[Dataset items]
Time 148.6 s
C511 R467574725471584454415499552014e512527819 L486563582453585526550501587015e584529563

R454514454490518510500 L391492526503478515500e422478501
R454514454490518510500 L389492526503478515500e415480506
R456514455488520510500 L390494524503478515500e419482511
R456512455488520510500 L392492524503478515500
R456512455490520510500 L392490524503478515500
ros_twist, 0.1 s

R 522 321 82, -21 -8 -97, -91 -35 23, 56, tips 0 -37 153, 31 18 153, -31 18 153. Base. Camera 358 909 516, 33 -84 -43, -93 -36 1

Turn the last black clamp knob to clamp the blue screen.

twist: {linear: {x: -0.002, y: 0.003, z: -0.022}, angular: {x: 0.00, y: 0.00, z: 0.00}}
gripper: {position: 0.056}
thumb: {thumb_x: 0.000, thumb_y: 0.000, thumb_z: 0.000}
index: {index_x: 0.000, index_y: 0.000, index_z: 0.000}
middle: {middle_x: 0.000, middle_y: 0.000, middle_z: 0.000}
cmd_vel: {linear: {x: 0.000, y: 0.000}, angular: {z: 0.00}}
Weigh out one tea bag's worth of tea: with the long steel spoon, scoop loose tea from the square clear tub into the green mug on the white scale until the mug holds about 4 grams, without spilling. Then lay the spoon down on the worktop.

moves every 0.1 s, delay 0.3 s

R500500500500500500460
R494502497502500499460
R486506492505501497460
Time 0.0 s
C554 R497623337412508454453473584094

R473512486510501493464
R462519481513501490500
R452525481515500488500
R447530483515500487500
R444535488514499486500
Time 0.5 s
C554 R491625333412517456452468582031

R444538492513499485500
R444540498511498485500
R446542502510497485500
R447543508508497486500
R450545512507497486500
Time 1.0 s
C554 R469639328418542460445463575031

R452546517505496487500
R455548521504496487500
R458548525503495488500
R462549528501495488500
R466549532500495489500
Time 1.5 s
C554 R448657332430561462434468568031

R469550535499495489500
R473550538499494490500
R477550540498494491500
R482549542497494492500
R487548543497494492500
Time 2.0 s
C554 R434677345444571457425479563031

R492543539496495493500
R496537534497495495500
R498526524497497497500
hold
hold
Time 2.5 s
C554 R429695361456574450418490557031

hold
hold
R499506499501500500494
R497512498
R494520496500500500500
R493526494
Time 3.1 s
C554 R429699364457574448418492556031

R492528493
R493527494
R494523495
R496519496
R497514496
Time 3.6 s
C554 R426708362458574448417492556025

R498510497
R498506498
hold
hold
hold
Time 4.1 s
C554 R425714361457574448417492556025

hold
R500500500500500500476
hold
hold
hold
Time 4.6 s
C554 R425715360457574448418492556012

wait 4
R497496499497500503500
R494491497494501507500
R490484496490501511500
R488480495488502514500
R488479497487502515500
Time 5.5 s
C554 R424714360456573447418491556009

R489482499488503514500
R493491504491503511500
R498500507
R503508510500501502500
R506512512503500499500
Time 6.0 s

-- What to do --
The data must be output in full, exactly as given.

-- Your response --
Time 148.6 s
C511 R467574725471584454415499552014e512527819 L486563582453585526550501587015e584529563

R454514454490518510500 L391492526503478515500e422478501
R454514454490518510500 L389492526503478515500e415480506
R456514455488520510500 L390494524503478515500e419482511
R456512455488520510500 L392492524503478515500
R456512455490520510500 L392490524503478515500
ros_twist, 0.1 s

R 522 321 82, -21 -8 -97, -91 -35 23, 56, tips 0 -37 153, 31 18 153, -31 18 153. Base. Camera 358 909 516, 33 -84 -43, -93 -36 1

Turn the last black clamp knob to clamp the blue screen.

twist: {linear: {x: -0.002, y: 0.003, z: -0.022}, angular: {x: 0.00, y: 0.00, z: 0.00}}
gripper: {position: 0.056}
thumb: {thumb_x: 0.000, thumb_y: 0.000, thumb_z: 0.000}
index: {index_x: 0.000, index_y: 0.000, index_z: 0.000}
middle: {middle_x: 0.000, middle_y: 0.000, middle_z: 0.000}
cmd_vel: {linear: {x: 0.000, y: 0.000}, angular: {z: 0.00}}
Weigh out one tea bag's worth of tea: with the long steel spoon, scoop loose tea from the square clear tub into the green mug on the white scale until the mug holds about 4 grams, without spilling. Then lay the spoon down on the worktop.

moves every 0.1 s, delay 0.3 s

R500500500500500500460
R494502497502500499460
R486506492505501497460
Time 0.0 s
C554 R497623337412508454453473584094

R473512486510501493464
R462519481513501490500
R452525481515500488500
R447530483515500487500
R444535488514499486500
Time 0.5 s
C554 R491625333412517456452468582031

R444538492513499485500
R444540498511498485500
R446542502510497485500
R447543508508497486500
R450545512507497486500
Time 1.0 s
C554 R469639328418542460445463575031

R452546517505496487500
R455548521504496487500
R458548525503495488500
R462549528501495488500
R466549532500495489500
Time 1.5 s
C554 R448657332430561462434468568031

R469550535499495489500
R473550538499494490500
R477550540498494491500
R482549542497494492500
R487548543497494492500
Time 2.0 s
C554 R434677345444571457425479563031

R492543539496495493500
R496537534497495495500
R498526524497497497500
hold
hold
Time 2.5 s
C554 R429695361456574450418490557031

hold
hold
R499506499501500500494
R497512498
R494520496500500500500
R493526494
Time 3.1 s
C554 R429699364457574448418492556031

R492528493
R493527494
R494523495
R496519496
R497514496
Time 3.6 s
C554 R426708362458574448417492556025

R498510497
R498506498
hold
hold
hold
Time 4.1 s
C554 R425714361457574448417492556025

hold
R500500500500500500476
hold
hold
hold
Time 4.6 s
C554 R425715360457574448418492556012

wait 4
R497496499497500503500
R494491497494501507500
R490484496490501511500
R488480495488502514500
R488479497487502515500
Time 5.5 s
C554 R424714360456573447418491556009

R489482499488503514500
R493491504491503511500
R498500507
R503508510500501502500
R506512512503500499500
Time 6.0 s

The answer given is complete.